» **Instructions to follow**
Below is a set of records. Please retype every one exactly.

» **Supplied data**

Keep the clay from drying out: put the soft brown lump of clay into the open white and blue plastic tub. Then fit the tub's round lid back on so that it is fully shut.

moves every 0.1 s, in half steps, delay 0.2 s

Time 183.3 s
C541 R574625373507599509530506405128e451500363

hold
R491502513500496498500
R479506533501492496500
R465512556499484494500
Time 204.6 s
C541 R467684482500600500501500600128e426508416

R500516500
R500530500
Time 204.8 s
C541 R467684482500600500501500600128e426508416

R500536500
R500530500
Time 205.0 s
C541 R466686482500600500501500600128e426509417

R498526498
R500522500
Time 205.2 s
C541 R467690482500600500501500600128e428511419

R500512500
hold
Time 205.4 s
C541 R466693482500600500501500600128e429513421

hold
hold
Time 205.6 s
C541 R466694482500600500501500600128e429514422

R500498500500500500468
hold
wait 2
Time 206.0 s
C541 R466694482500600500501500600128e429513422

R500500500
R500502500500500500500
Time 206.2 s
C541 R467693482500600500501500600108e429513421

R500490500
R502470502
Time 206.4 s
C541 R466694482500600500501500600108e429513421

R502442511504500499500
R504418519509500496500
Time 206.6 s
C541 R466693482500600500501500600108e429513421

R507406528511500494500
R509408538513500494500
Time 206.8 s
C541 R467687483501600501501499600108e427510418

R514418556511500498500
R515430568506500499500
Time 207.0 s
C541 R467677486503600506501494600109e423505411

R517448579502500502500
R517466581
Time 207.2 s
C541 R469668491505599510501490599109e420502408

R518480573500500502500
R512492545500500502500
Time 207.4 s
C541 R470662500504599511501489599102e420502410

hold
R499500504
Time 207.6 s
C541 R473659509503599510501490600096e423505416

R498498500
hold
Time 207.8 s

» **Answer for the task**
Keep the clay from drying out: put the soft brown lump of clay into the open white and blue plastic tub. Then fit the tub's round lid back on so that it is fully shut.

moves every 0.1 s, in half steps, delay 0.2 s

Time 183.3 s
C541 R574625373507599509530506405128e451500363

hold
R491502513500496498500
R479506533501492496500
R465512556499484494500
Time 204.6 s
C541 R467684482500600500501500600128e426508416

R500516500
R500530500
Time 204.8 s
C541 R467684482500600500501500600128e426508416

R500536500
R500530500
Time 205.0 s
C541 R466686482500600500501500600128e426509417

R498526498
R500522500
Time 205.2 s
C541 R467690482500600500501500600128e428511419

R500512500
hold
Time 205.4 s
C541 R466693482500600500501500600128e429513421

hold
hold
Time 205.6 s
C541 R466694482500600500501500600128e429514422

R500498500500500500468
hold
wait 2
Time 206.0 s
C541 R466694482500600500501500600128e429513422

R500500500
R500502500500500500500
Time 206.2 s
C541 R467693482500600500501500600108e429513421

R500490500
R502470502
Time 206.4 s
C541 R466694482500600500501500600108e429513421

R502442511504500499500
R504418519509500496500
Time 206.6 s
C541 R466693482500600500501500600108e429513421

R507406528511500494500
R509408538513500494500
Time 206.8 s
C541 R467687483501600501501499600108e427510418

R514418556511500498500
R515430568506500499500
Time 207.0 s
C541 R467677486503600506501494600109e423505411

R517448579502500502500
R517466581
Time 207.2 s
C541 R469668491505599510501490599109e420502408

R518480573500500502500
R512492545500500502500
Time 207.4 s
C541 R470662500504599511501489599102e420502410

hold
R499500504
Time 207.6 s
C541 R473659509503599510501490600096e423505416

R498498500
hold
Time 207.8 s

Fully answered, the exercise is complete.